Review: Live Arena Tour’s Jesus Christ Superstar

This cannot be considered a true review because I haven’t seen the production in its entirety, however… what I have seen (which is more than plenty) is enough for me to warrant putting my thoughts down on a post and continue on my merry way.

I’ll be brutally honest… first… if I were to do the last year all over again, I would participate in this show once and that is it. Once is more than I am able to stomach and there has to be a damn good reason as to why I would want to participate in the production a second time and in all honesty it wasn’t worthwhile. So by extension I have been adverse to actually since any kind of production of JCS on stage… unless it is for a damn good reason.

Well is Melanie Chisholm and Tim Minchin good enough reasons? After the following live performance with Mel C as Mary, Tim Minchin as Judas, and Ben Forster as Jesus… For me hell yeah!

First off… who doesn’t know Melanie Chisholm aka Mel C from the Spice Girls? Below is her rendition of Mary’s solo: I Don’t Know How to Love Him.

Now a friend of mine and I agree… we cannot stand the various Marys over the years in professional, amateur or community groups going for the “pretty version” of the song. Anne Hathaway says it best in regards to vocalists that sing I Dreamed a Dream:

There seems to be something selfish about trying to go for the pretty version. [Fantine’s] devastated, she’s literally at the bottom of a hole looking up and realizing that she’s never going to climb out of this. So I decided to apply the truth to the melody and then see what would happen.

In a lot of ways this is how I feel about those that sing Mary Magdalene in general, so to hear someone sing with most depth than most people and deeper than most people tend to prefer… it is rather refreshing.

Now take that a step further…

Personally I am sick and tired, and bored (more bored than anything) of seeing groups that decide to produce Jesus Christ Superstar and apply rock, or period, or 1970s elements and sticking with the “tried and true”. Sure some people would like to see the “tried and true” but there is something to be said about updating a piece like JCS and placing it in the 21st century… particularly when it comes to the high priests:

Look at that!

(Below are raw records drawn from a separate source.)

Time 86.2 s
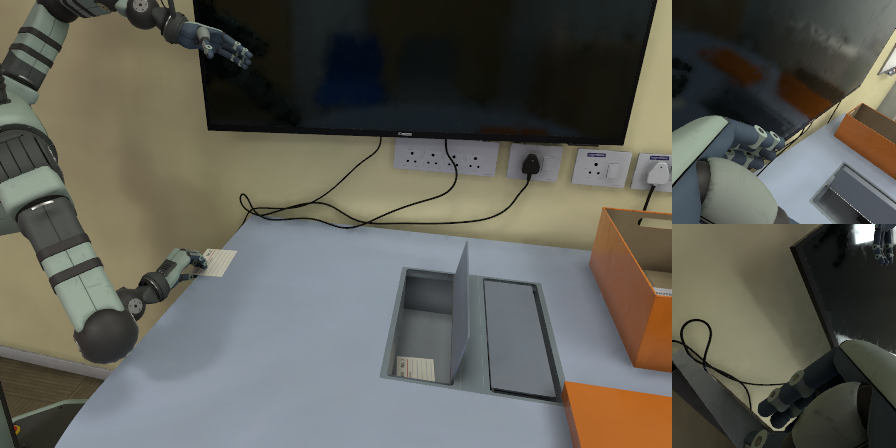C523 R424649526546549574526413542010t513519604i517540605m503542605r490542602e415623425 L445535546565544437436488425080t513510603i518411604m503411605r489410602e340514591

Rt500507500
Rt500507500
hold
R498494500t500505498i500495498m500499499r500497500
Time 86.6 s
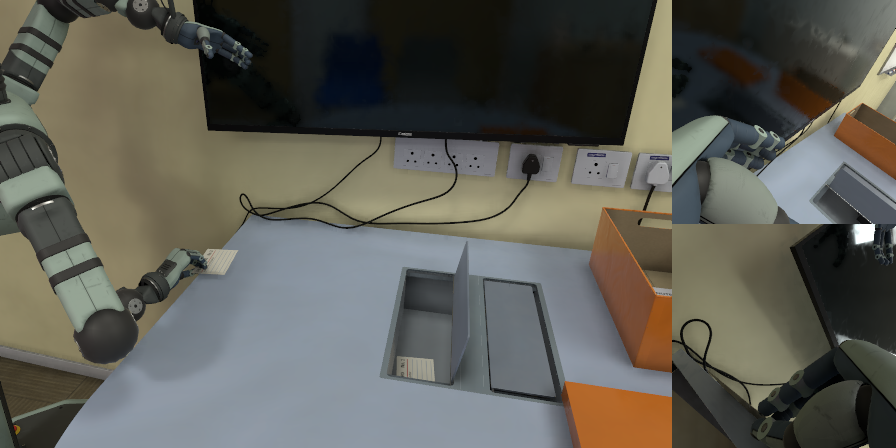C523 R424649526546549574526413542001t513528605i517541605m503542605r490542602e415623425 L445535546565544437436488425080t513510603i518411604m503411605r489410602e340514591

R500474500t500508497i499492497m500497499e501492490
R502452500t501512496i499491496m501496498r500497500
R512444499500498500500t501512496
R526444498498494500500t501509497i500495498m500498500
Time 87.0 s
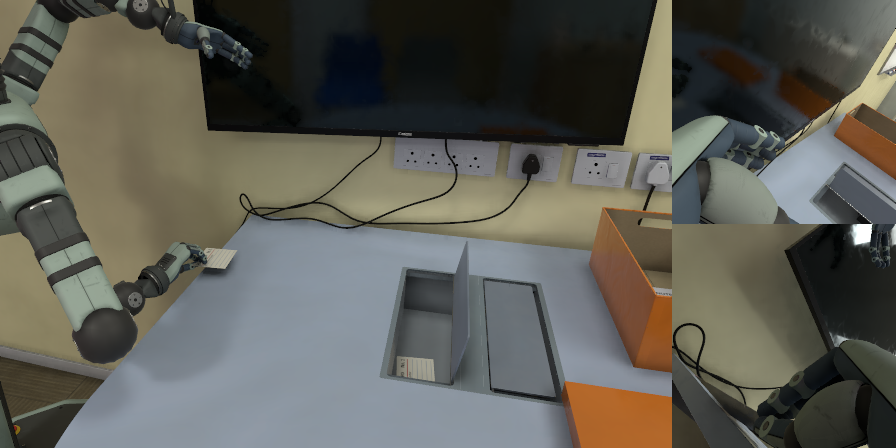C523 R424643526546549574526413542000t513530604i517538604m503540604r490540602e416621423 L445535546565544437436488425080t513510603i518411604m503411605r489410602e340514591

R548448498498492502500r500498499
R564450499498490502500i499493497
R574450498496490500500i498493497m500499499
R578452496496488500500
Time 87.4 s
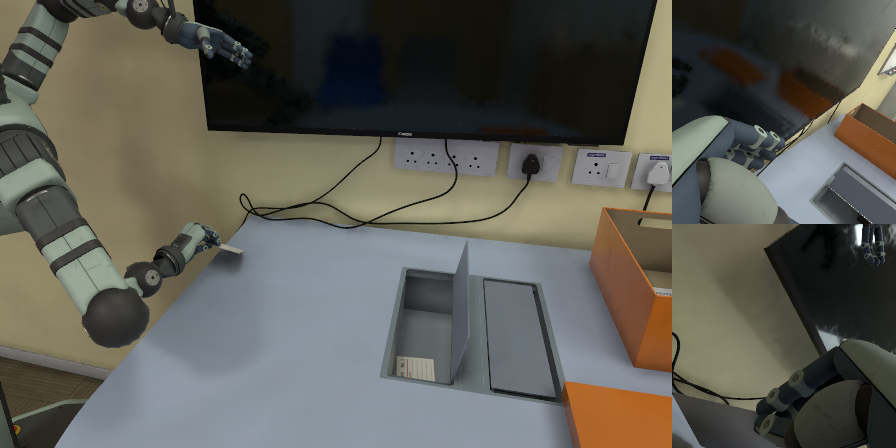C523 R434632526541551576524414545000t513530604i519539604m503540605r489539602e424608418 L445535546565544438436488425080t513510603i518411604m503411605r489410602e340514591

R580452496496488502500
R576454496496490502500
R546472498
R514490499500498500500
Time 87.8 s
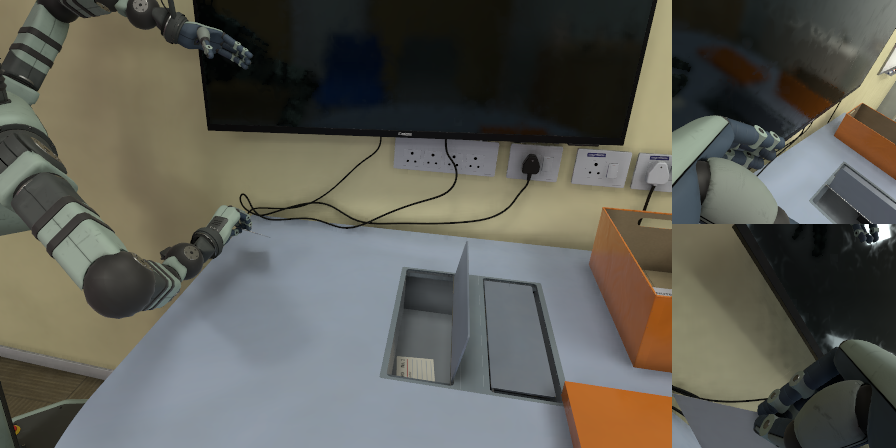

Adapting the high priests into the top execs or Top 1%’ers with their Armani suits, arguing around an office table. I was personally hoping to see something like this happen in community theatre… but that would be expecting more than what would have been possible. **le sigh**

I mean with all the “Occupy” protests that happened in the past year… and the growing discontent towards the 1% you would think that applying something like to a production like JCS would be a no-brainer. But enough of my ranting. What the Live Arena Tour also did was outside of the priests being turned into top execs virtually everyone else became the common man…

And as for King Herod? An entertainer. But really was that all that much of a stretch? In fact what happened is that the whole bit at King Herod’s seem to be a game show of some sorts which makes more than enough sense.

The real surprise for me? Tim Minchin as Judas. I mean, I knew he could sing… comedically… through his music… like the Three Minute Song (the below version is from the Royal Variety Show in London 2011):

He also created the music and lyrics for the upcoming Broadway musical: Matilda… which got rave reviews over at the West End. Like I said, I knew he could sing… but not dark… comedies yes… but drama? Then again as a friend of mine once said… drama is easy, comedy is hard.

All in all? This production / version what ever you want to call it will forever be the standard for “classic” shows. Taking risks, going out of the box just to see what would happen. Sometimes it flies and sometimes it fails but this flies… and quite possibly ruined it for me for any other production of JCS that should happen in the future.